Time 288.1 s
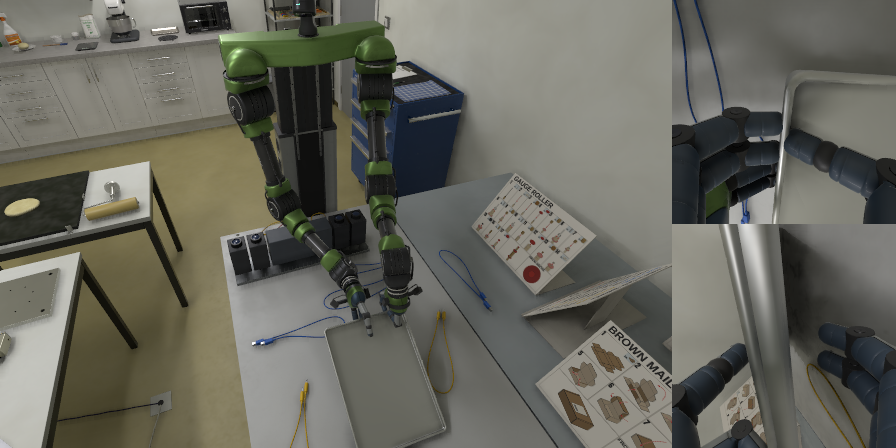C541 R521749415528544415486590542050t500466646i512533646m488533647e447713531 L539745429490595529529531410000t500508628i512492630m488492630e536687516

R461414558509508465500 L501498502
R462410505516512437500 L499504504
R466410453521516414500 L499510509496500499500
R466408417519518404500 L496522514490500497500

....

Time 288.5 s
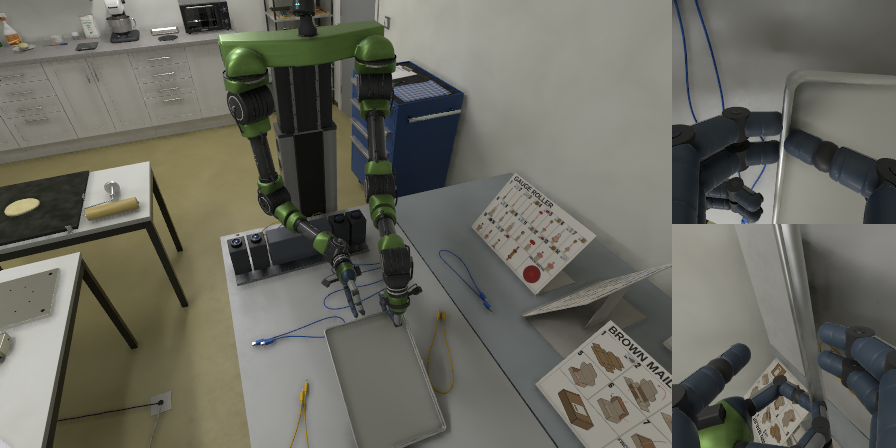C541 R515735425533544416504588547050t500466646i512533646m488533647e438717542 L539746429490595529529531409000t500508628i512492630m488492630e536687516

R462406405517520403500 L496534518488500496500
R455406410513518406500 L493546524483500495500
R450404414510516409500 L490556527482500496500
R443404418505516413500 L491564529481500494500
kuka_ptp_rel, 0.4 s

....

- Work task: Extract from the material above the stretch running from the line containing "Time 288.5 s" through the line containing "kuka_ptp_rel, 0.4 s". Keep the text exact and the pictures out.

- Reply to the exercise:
Time 288.5 s
C541 R515735425533544416504588547050t500466646i512533646m488533647e438717542 L539746429490595529529531409000t500508628i512492630m488492630e536687516

R462406405517520403500 L496534518488500496500
R455406410513518406500 L493546524483500495500
R450404414510516409500 L490556527482500496500
R443404418505516413500 L491564529481500494500
kuka_ptp_rel, 0.4 s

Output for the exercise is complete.